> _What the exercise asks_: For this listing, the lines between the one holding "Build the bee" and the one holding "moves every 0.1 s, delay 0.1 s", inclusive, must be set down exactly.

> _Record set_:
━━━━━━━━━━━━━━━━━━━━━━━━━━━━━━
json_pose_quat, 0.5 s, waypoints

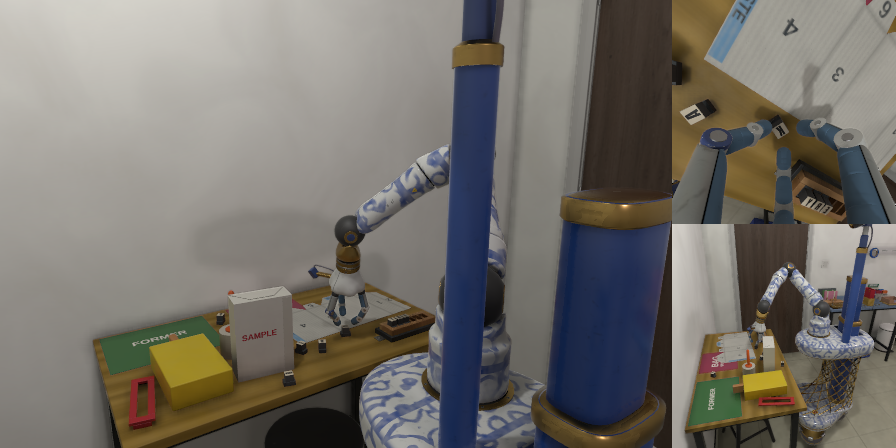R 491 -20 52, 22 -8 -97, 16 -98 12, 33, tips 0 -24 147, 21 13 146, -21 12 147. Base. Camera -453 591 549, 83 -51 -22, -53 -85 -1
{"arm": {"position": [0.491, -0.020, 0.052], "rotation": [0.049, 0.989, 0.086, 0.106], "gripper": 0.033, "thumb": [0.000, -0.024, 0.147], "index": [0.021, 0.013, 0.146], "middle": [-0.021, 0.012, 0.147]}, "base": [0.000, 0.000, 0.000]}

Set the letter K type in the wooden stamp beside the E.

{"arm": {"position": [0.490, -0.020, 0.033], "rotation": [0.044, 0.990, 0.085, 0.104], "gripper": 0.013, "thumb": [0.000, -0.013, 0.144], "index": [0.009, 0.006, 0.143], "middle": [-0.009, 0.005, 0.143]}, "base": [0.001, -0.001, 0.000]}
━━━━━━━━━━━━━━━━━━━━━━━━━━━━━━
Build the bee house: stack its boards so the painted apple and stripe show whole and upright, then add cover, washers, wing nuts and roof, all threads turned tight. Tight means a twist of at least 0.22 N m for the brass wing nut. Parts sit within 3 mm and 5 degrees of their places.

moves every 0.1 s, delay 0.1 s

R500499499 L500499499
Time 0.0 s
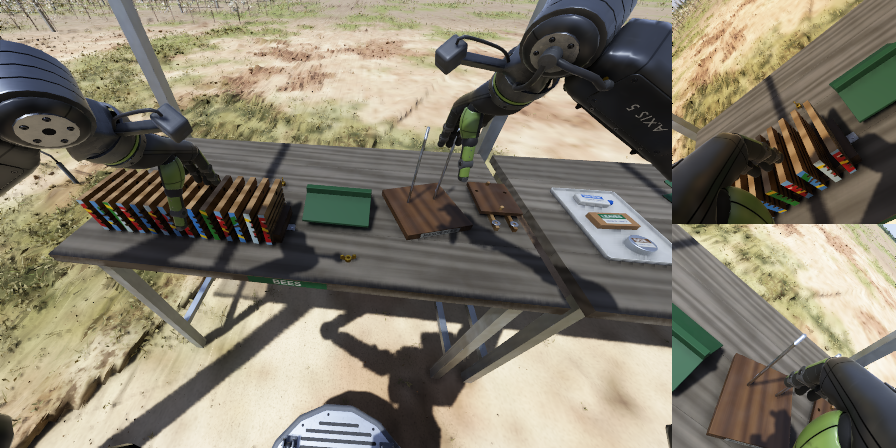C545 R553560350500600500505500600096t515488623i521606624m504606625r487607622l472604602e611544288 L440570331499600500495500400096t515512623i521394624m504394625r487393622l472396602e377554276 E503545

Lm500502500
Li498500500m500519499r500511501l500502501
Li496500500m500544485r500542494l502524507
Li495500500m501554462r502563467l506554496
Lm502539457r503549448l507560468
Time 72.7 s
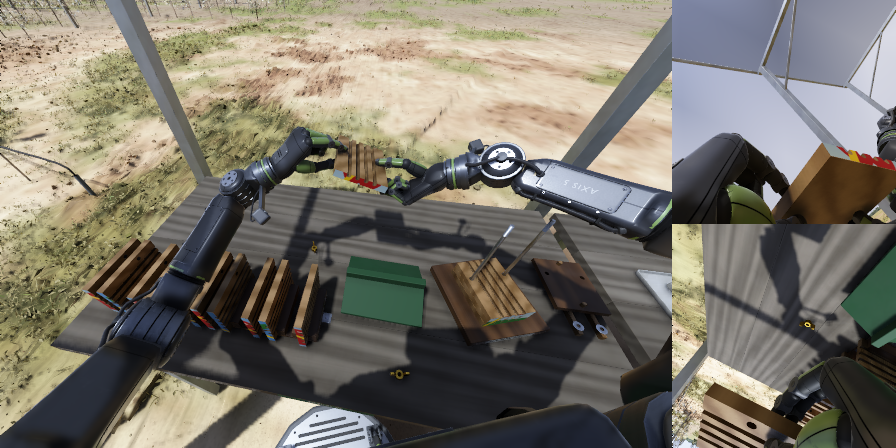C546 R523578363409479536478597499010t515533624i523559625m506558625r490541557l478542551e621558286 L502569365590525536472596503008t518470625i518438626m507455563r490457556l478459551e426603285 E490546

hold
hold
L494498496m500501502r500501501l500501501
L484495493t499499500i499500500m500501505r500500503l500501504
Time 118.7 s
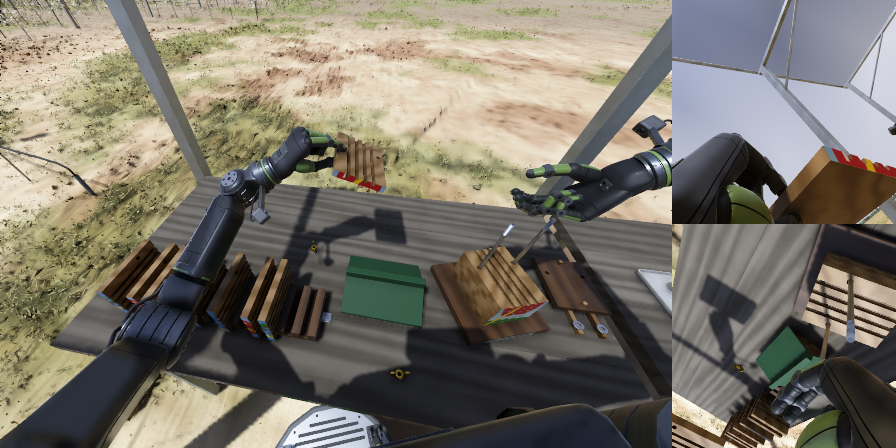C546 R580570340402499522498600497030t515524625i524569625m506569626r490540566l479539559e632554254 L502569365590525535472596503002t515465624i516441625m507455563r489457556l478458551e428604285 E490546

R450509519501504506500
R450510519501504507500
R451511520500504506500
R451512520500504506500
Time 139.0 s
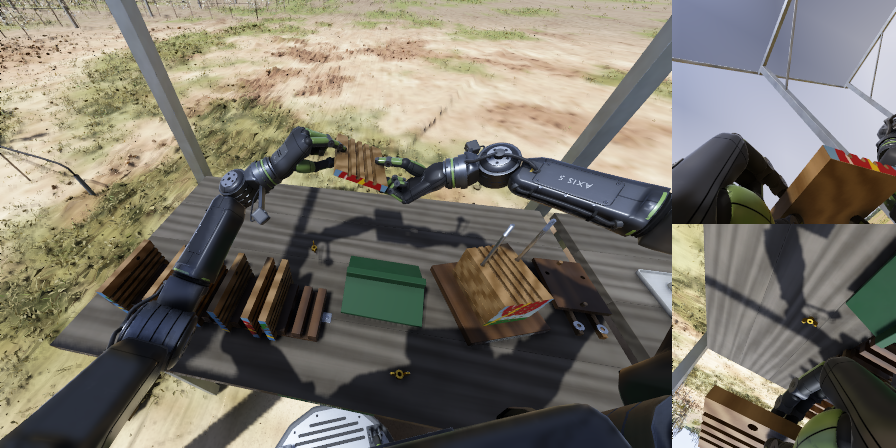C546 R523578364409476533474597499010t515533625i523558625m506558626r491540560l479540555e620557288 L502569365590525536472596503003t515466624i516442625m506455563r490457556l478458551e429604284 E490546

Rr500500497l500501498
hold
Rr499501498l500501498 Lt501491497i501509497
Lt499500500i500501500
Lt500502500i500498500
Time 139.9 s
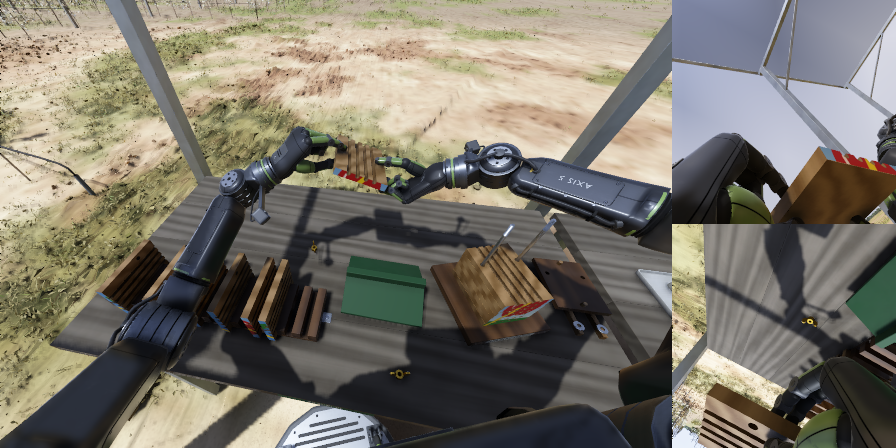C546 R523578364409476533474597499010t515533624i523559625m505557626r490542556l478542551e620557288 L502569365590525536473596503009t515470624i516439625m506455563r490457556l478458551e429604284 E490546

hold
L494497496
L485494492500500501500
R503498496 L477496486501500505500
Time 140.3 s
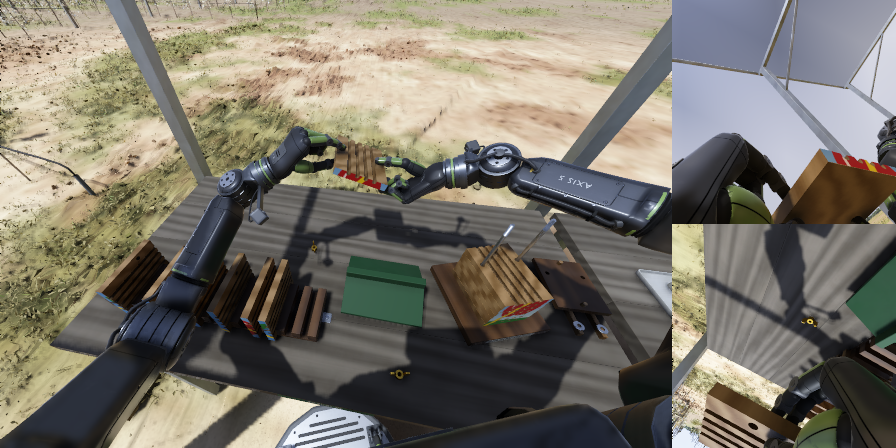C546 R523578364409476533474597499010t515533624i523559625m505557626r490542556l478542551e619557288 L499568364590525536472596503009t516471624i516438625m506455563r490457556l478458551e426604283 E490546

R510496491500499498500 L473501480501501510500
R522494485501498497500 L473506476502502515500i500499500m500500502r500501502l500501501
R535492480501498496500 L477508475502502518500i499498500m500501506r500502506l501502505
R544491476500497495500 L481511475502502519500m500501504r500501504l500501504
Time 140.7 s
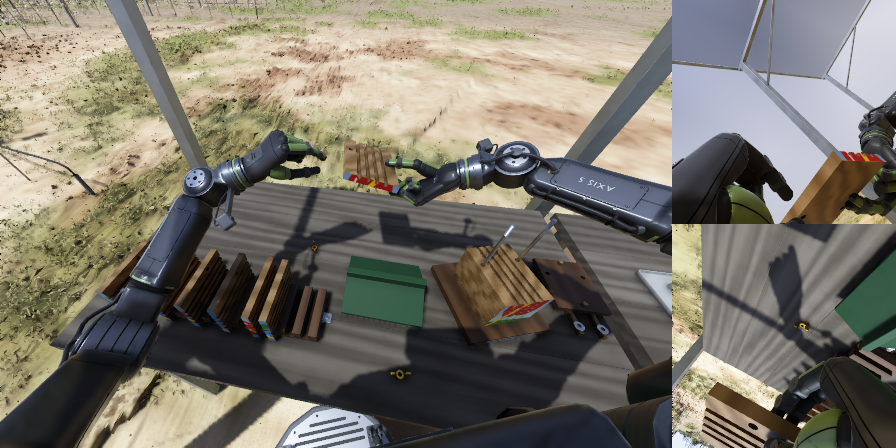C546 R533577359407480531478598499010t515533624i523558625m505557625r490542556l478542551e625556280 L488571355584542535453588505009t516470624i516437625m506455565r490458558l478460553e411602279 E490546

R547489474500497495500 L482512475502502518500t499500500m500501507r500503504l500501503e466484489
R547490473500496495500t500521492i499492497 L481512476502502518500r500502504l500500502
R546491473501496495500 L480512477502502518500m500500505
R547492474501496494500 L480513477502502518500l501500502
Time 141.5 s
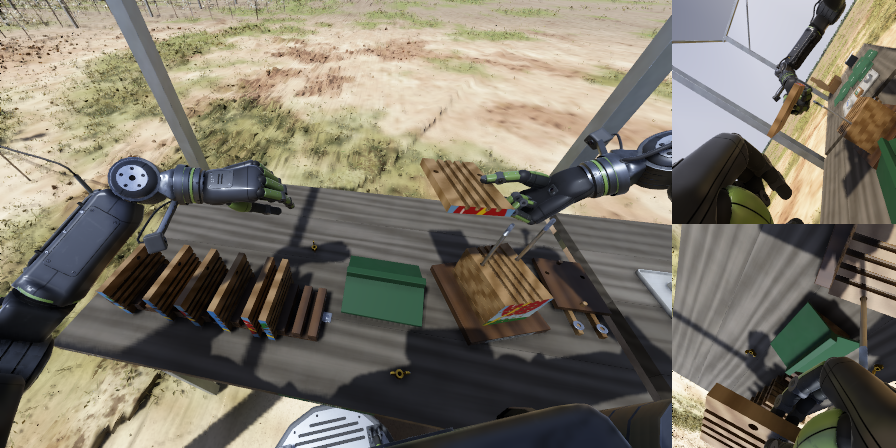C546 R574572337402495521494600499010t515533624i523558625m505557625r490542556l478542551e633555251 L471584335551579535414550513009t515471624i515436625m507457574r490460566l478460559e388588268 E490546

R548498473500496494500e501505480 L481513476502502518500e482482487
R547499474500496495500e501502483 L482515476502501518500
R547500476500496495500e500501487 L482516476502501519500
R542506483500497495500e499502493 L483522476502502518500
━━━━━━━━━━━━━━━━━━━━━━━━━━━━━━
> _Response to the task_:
Build the bee house: stack its boards so the painted apple and stripe show whole and upright, then add cover, washers, wing nuts and roof, all threads turned tight. Tight means a twist of at least 0.22 N m for the brass wing nut. Parts sit within 3 mm and 5 degrees of their places.

moves every 0.1 s, delay 0.1 s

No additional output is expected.